An Extinction Rebellion spokesperson told DeSmog that this story “exemplifies the stranglehold that private interests have on our democracy.”

Ministers have been clear that new police powers are designed to stop climate protests. The former Home Secretary Priti Patel cited tactics used by Extinction Rebellion and Insulate Britain when arguing for what became the Police, Crime, Sentencing and Courts Act 2022. 

Sunak’s statement yesterday appears to confirm Extremism Rebellion’s allegation that sections of the 2022 law were ‘directly inspired’ by Policy Exchange’s report.

The “Extremism Rebellion” report said that legislation relating to public protest needed to be “urgently reformed” in order to “strengthen the ability of the police to place restrictions on planned protest and deal more effectively with mass lawbreaking tactics”.

This was implemented in the Police, Crime, Sentencing and Courts Act, which came into effect in April 2022 and awarded the police new powers to decide what constitutes a ‘disruptive’ protest and to more harshly punish those involved.
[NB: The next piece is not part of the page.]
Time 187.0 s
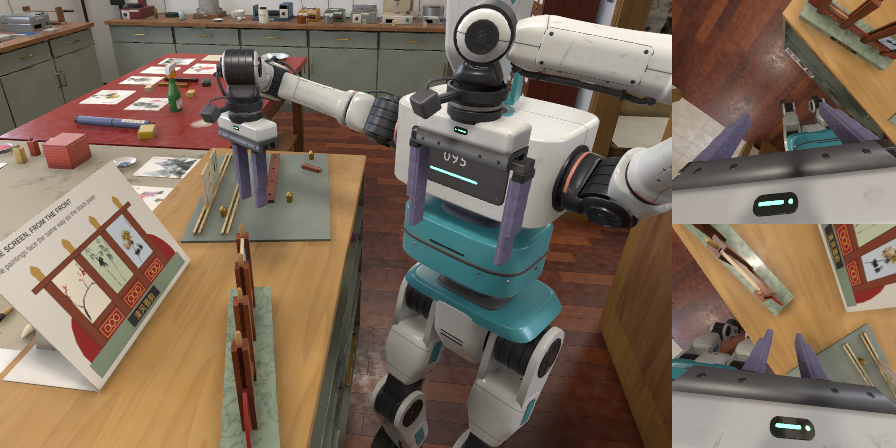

In the year to April 2023, more than 2,000 people were arrested and 138 spent time in prison for their involvement in campaigns by Just Stop Oil, the climate protest group.

Those encarcerated included two protesters who were each sentenced to more than two and a half years in prison – the longest sentences for peaceful climate protest in British history, according to the group – for causing a ‘public nuisance’ by scaling the Dartford Crossing.

This crackdown on protests has been continued by current Home Secretary Suella Braverman, a vocal critic of the UK’s net zero targets, who singled out Just Stop Oil when advocating further powers in the Public Order Act 2023, which received Royal Assent in May.

The legislation, which has been labelled as “draconian” by its opponents, allows the police to pre-emptively intervene to shut down protests and creates new offences for what it describes as “guerrilla tactics”, all of which have been used in recent climate protests.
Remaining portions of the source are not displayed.